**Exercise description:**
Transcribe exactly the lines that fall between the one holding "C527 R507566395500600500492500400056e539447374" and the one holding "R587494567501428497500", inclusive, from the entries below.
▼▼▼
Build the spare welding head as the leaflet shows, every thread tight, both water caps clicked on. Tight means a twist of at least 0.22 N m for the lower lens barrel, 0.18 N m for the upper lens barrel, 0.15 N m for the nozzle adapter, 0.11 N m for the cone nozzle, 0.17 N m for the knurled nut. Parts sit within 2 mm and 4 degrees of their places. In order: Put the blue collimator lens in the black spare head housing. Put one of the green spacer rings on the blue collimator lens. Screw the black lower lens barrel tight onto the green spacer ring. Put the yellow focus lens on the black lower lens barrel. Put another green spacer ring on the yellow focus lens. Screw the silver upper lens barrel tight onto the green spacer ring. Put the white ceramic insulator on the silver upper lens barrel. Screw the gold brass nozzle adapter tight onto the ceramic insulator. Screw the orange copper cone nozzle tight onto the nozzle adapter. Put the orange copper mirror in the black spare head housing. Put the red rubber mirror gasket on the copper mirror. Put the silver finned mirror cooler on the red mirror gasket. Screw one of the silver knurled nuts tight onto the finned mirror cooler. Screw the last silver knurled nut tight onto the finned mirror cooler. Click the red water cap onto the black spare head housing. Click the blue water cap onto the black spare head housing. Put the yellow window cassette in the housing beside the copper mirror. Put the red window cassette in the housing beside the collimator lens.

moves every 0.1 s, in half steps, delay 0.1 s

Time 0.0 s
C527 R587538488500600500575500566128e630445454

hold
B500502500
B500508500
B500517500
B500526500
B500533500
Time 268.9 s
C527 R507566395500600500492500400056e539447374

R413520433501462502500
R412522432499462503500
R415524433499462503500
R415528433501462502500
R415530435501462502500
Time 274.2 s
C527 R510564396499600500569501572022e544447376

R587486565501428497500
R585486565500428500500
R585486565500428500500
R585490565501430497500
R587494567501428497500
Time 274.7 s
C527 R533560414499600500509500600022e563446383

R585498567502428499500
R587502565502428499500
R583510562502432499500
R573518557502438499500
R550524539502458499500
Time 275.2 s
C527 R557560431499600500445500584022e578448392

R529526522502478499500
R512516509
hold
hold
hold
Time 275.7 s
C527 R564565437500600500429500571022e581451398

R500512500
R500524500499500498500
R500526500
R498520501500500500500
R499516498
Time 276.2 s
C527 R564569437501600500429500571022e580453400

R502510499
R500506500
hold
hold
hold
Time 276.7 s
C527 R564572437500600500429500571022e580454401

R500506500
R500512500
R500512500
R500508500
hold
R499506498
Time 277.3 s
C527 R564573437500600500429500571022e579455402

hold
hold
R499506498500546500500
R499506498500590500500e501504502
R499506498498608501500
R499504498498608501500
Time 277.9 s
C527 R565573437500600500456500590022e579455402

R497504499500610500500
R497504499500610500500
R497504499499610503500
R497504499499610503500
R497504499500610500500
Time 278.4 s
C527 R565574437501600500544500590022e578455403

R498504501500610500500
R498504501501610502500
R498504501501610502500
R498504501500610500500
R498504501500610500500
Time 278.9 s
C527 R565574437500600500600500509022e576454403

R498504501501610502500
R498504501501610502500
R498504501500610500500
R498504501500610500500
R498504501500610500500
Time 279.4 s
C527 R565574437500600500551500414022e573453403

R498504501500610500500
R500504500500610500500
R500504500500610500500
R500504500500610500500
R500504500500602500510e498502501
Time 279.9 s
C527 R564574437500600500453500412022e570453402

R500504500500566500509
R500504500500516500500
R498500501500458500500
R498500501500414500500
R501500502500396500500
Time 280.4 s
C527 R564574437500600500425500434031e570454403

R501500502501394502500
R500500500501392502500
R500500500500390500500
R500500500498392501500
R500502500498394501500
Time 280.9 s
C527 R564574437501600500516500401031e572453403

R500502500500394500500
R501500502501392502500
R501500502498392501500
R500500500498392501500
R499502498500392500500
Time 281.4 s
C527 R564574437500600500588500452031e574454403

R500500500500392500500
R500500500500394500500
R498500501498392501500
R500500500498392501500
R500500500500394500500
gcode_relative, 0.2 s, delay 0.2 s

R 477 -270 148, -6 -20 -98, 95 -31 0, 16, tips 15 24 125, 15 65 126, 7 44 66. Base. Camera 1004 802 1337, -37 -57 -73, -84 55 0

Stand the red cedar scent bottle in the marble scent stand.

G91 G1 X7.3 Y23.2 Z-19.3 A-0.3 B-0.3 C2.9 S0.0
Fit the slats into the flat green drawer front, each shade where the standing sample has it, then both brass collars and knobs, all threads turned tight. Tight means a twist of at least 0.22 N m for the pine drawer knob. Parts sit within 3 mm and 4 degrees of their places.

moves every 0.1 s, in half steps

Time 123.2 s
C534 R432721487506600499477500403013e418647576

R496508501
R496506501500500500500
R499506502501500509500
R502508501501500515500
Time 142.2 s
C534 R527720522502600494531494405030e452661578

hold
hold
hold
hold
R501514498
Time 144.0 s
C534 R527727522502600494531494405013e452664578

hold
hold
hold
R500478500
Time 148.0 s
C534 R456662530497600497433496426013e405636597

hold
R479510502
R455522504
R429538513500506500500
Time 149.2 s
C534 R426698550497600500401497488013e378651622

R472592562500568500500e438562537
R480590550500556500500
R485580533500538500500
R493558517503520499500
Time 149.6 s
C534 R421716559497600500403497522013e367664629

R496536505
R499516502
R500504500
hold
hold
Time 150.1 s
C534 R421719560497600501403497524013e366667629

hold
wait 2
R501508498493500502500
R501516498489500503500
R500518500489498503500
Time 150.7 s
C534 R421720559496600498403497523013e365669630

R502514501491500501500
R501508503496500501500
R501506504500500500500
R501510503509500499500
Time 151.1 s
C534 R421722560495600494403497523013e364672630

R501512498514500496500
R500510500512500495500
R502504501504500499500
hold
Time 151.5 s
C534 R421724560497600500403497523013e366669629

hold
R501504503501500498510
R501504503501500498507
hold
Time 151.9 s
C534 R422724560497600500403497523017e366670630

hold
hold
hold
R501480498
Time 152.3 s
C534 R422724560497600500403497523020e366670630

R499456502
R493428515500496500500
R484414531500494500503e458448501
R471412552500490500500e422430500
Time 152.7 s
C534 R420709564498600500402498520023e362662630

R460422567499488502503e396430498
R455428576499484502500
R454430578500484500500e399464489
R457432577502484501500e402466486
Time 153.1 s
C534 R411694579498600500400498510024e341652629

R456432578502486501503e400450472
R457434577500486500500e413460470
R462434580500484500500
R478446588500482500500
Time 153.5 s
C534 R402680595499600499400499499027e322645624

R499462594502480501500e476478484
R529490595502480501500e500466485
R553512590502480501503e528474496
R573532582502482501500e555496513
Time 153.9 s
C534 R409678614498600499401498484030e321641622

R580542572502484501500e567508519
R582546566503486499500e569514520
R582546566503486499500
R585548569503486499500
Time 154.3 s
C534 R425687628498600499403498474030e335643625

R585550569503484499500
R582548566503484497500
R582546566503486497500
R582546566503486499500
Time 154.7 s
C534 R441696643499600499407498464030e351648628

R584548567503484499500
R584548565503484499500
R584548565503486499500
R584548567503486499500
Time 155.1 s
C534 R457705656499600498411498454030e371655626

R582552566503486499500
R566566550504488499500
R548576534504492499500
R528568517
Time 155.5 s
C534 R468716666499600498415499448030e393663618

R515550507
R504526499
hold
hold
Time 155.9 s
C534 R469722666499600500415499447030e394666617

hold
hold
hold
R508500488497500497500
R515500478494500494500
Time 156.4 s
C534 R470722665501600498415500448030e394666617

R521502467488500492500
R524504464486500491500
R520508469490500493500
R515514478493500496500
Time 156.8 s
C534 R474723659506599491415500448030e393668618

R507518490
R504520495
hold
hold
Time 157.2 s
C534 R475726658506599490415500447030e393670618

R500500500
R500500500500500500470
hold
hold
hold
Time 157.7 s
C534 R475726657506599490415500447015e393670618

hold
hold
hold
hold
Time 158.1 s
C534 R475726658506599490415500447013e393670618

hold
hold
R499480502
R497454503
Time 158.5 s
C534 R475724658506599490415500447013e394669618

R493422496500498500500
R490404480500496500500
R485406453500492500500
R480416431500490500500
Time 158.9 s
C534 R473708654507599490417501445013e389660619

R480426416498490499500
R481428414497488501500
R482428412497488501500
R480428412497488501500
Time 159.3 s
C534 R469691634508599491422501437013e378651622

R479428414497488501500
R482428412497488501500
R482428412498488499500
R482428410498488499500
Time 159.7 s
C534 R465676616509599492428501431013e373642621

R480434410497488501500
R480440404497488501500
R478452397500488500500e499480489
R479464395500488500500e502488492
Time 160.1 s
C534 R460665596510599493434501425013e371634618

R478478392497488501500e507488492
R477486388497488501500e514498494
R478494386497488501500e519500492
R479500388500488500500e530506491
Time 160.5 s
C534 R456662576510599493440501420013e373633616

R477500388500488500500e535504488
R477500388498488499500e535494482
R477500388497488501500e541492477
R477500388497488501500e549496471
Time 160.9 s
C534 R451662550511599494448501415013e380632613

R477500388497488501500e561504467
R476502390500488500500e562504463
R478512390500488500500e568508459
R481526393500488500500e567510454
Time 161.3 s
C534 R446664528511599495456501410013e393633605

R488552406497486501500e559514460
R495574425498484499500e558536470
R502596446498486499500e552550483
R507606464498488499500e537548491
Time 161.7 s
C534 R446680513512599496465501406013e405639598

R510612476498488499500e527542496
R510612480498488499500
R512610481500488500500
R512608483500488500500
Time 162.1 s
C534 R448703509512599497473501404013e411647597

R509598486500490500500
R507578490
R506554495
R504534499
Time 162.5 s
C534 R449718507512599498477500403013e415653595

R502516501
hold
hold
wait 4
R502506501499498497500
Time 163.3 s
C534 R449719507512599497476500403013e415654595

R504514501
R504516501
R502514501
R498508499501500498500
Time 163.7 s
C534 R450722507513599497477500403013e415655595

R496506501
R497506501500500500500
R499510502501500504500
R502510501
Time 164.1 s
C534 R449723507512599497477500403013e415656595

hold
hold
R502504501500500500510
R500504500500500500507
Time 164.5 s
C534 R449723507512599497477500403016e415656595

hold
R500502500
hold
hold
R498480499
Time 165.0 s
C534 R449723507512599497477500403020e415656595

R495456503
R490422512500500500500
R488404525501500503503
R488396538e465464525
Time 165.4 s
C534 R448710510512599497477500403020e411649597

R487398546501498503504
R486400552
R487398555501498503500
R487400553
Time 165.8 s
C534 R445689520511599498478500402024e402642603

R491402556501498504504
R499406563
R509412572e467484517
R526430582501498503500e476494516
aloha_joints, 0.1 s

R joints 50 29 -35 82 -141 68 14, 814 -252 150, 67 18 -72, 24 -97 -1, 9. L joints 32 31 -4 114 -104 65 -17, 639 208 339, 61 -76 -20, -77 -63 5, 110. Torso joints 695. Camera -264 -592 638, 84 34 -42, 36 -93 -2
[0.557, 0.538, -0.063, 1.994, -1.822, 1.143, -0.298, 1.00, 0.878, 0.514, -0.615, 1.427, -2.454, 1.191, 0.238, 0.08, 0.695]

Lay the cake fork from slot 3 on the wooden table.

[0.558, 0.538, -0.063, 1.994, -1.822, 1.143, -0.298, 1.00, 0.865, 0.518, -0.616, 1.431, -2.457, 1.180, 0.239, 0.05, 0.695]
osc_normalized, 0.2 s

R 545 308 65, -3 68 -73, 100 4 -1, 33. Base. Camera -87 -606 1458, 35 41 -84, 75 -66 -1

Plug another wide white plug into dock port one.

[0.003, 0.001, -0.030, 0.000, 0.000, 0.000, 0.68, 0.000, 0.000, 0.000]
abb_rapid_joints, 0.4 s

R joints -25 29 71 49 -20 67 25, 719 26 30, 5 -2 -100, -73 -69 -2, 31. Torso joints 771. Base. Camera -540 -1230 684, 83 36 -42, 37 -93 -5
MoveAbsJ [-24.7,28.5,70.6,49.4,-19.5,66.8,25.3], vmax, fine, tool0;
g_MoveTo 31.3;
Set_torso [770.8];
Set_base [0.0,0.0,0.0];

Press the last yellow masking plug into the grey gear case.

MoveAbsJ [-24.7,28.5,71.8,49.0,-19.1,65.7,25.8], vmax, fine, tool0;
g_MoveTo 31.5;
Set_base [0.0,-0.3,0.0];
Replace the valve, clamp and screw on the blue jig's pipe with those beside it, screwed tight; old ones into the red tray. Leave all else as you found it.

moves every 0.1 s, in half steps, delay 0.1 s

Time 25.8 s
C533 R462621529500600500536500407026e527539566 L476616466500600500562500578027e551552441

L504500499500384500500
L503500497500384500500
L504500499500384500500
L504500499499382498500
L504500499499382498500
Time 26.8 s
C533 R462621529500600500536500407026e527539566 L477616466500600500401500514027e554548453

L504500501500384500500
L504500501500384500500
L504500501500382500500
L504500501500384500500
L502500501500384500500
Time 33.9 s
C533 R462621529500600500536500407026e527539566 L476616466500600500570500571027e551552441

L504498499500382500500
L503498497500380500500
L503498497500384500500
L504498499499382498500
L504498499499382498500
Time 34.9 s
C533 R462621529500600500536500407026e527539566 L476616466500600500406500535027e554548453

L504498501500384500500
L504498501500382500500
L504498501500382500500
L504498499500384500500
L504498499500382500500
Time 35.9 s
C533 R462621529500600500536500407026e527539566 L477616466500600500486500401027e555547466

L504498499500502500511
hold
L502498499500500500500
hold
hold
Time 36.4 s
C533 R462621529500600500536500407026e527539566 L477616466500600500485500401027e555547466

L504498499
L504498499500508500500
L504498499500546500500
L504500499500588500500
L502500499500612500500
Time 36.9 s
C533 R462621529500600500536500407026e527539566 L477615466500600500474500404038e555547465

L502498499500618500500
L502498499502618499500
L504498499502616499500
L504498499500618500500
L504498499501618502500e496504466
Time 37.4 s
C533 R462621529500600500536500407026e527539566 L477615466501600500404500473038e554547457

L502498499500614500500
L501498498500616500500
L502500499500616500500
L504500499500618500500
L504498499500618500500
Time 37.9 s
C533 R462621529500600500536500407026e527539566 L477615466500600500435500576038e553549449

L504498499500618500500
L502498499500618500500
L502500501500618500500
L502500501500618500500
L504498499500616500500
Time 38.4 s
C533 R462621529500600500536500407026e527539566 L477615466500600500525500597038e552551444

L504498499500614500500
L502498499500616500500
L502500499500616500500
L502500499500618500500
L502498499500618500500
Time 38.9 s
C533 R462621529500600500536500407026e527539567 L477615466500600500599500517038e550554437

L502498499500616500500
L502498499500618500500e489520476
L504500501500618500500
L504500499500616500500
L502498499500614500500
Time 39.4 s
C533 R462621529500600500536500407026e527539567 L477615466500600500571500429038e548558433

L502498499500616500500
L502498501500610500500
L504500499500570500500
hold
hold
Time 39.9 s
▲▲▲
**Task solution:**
C527 R507566395500600500492500400056e539447374

R413520433501462502500
R412522432499462503500
R415524433499462503500
R415528433501462502500
R415530435501462502500
Time 274.2 s
C527 R510564396499600500569501572022e544447376

R587486565501428497500
R585486565500428500500
R585486565500428500500
R585490565501430497500
R587494567501428497500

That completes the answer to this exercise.